It’s 15 degrees. The trees are bare. But this Saturday’s Operation Avoid Screen Time had the kids playing with leaves.
It’s 15 degrees. The trees are bare. But this Saturday’s Operation Avoid Screen Time had the kids playing with leaves. I had forgotten all about the late summer leaves we pressed until a few days ago. When I spotted the bound stack of construction paper, cardboard and dried leaves in the corner of the basement, I knew I had a good winter craft project on my hands.
I gathered the materials: an inexpensive laminating machine borrowed from work, laminating sheets, pressed leaves, and some scissors. I cleared the kitchen table. As I began removing the straps from the leaf press, I heard the pounding of little feet.
Andy, my six-year-old, was first to drag over a chair. He grabbed a small bundle of white pine needles as I flipped through the cardboard and paper layers of the leaf press.
“This looks like a squid,” he said.
Before long we had laminated those pine needles along with a few maple, ash, and cedar leaves.

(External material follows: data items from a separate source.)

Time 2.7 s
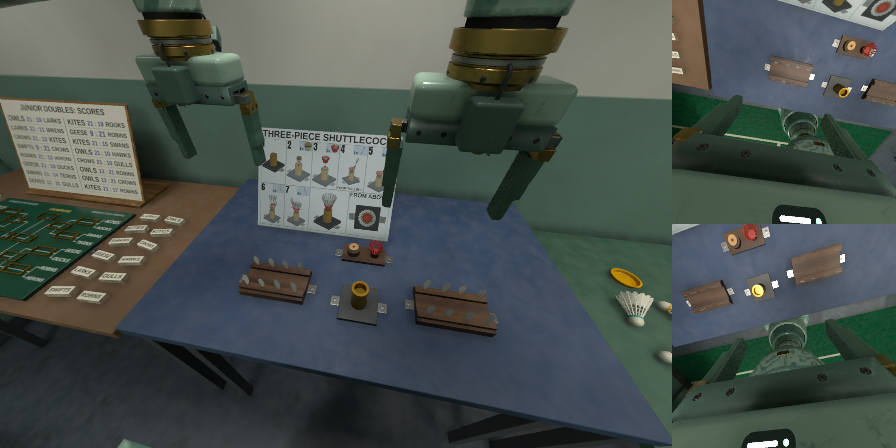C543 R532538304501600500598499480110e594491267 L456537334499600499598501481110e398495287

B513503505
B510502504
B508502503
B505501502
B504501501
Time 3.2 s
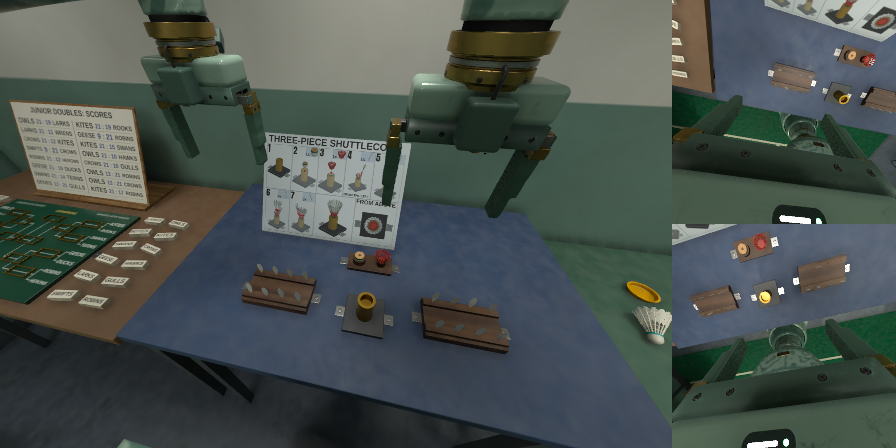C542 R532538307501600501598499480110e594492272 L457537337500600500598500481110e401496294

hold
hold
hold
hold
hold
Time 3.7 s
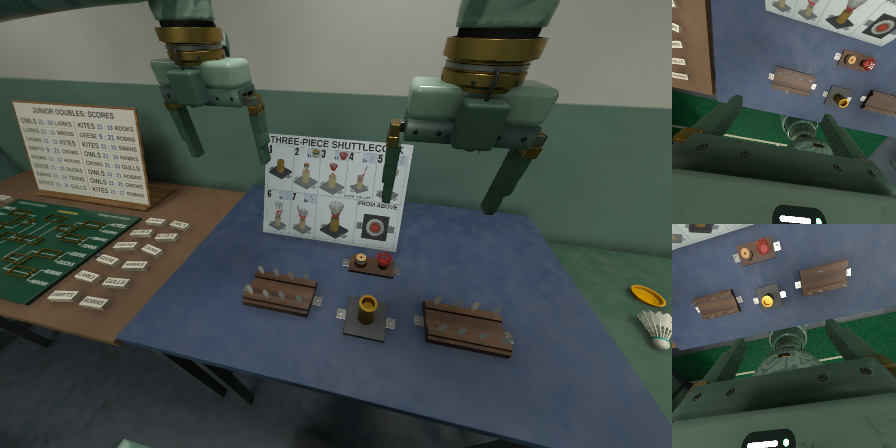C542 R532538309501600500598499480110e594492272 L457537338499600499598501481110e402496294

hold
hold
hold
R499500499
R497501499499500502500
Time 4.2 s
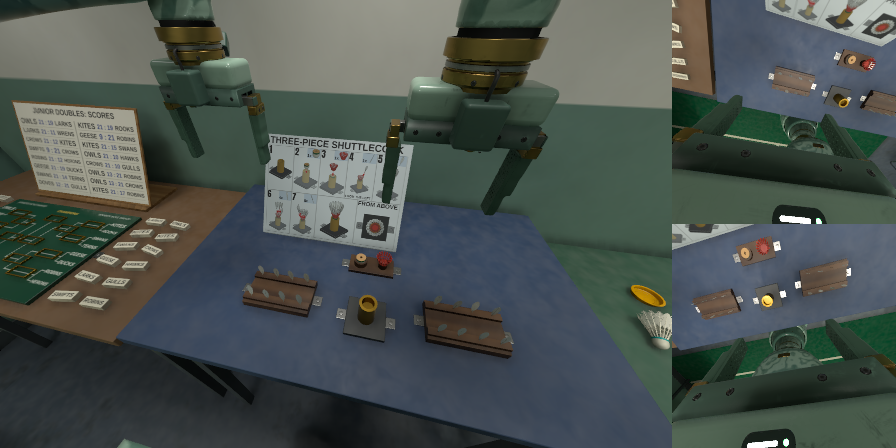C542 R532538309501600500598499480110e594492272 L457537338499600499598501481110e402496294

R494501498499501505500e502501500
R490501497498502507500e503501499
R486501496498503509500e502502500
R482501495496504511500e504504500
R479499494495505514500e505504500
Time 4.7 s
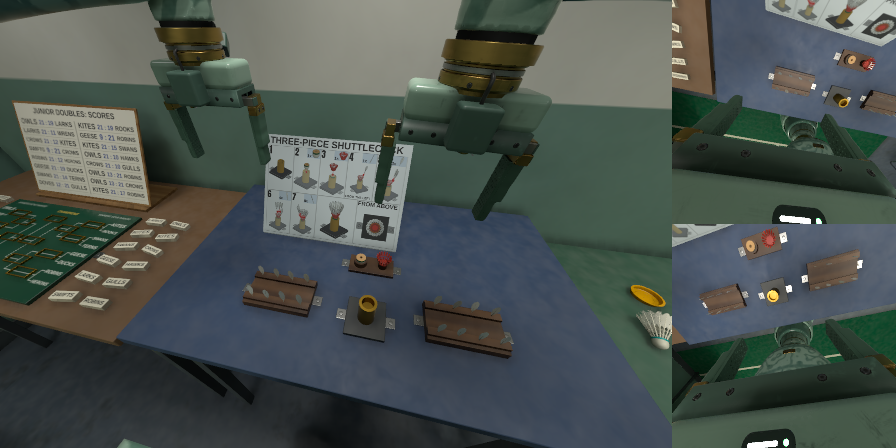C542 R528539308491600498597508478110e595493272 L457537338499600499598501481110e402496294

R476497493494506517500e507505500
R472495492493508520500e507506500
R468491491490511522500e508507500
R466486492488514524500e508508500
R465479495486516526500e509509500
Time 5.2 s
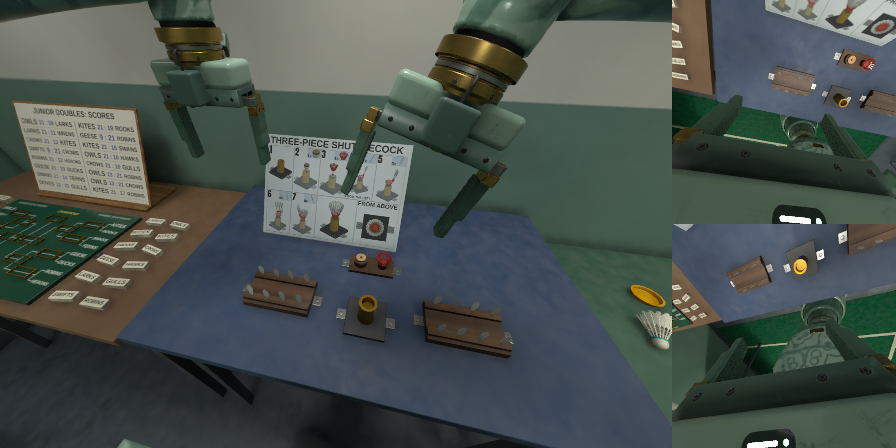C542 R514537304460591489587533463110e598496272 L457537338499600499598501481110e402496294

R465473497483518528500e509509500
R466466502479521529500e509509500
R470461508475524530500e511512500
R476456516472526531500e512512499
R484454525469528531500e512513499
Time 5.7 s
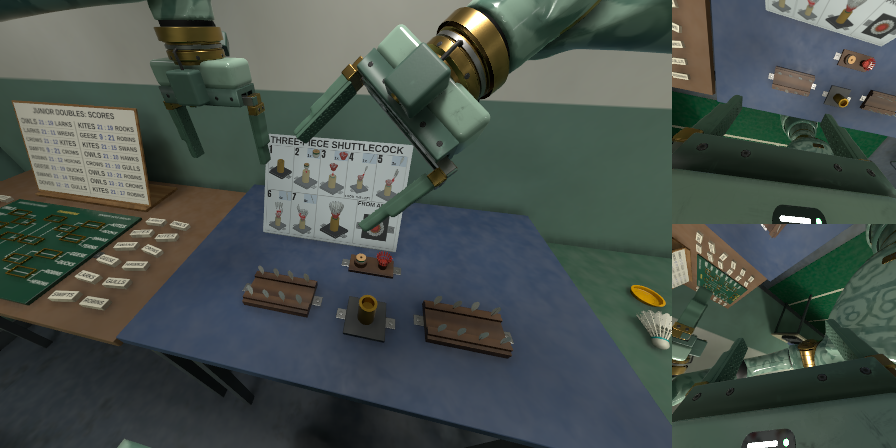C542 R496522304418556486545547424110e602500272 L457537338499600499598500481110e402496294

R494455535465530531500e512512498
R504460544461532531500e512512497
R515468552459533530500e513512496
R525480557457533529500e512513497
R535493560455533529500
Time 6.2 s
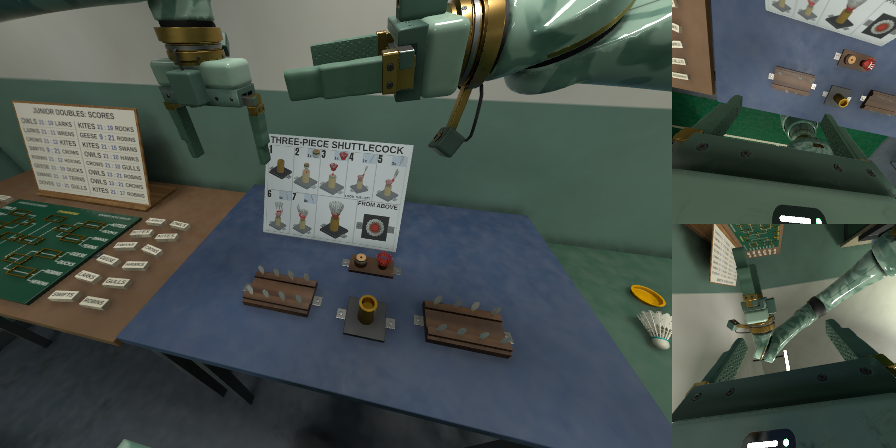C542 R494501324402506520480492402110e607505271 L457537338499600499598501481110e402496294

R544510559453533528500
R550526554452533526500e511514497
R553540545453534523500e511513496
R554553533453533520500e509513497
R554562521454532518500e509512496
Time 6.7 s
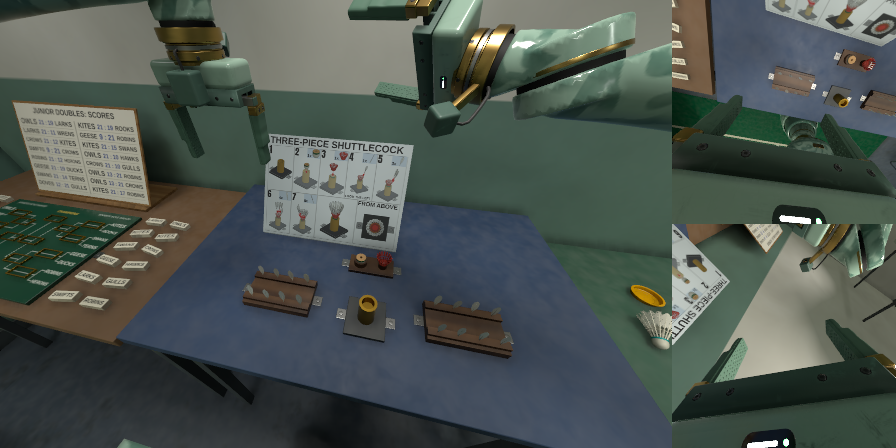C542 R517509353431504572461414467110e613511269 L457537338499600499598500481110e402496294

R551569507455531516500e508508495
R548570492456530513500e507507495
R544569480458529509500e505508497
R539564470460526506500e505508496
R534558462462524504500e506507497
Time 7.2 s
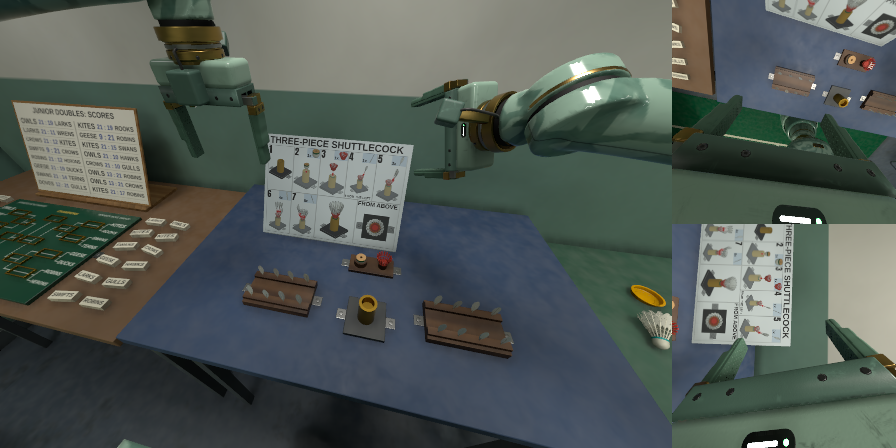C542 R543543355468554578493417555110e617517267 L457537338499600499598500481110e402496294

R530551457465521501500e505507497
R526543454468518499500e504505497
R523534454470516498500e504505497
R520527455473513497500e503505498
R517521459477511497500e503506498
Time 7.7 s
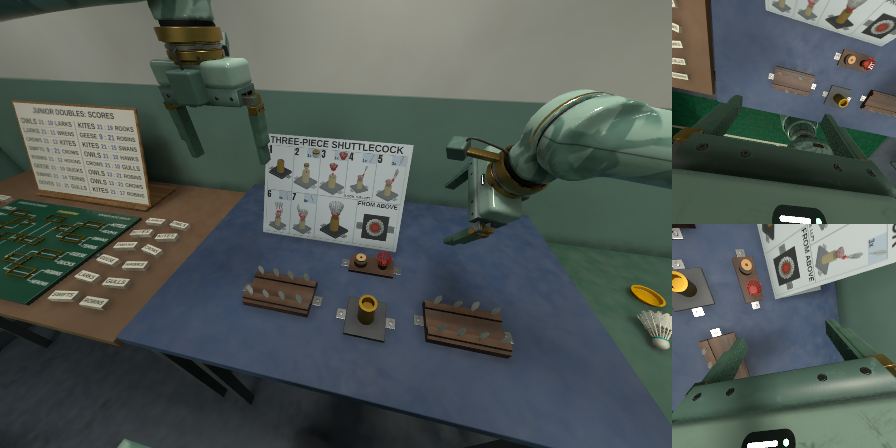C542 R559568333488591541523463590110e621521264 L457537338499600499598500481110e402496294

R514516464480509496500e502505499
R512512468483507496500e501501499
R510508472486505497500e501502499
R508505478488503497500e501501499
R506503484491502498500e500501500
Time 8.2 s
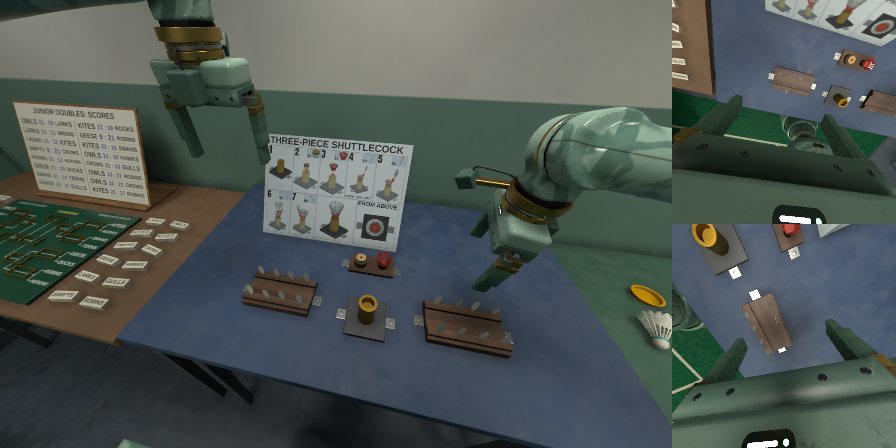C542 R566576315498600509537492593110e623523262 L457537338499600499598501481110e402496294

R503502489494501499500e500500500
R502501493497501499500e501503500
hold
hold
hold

As a large basswood leaf with a hole in it dropped out of the laminator, Andy grabbed it, saying, “I’ve got to examine this.”
With our pile of laminated leaves growing, Andy pounced with scissors in hand. He did all the planning. “Teamwork, Daddy, you cut to here,” he said, pointing to the narrow space between leaves. “Then give it to me and I’ll finish it.”
I felt his attention beginning to wane when he asked, “Is this the last one?” I told him it was if he wanted it to be. He quickly replied, “Let’s do another one because I love this.” Guess I misjudged the situation.
An hour after starting, we had finished 12 leaves. While laminating and cutting I tried to teach Andy how to tell one leaf from another. To be honest, I don’t think any of it sunk in. He was perfectly happy just imagining the hungriest caterpillar chewing that hole in the basswood leaf.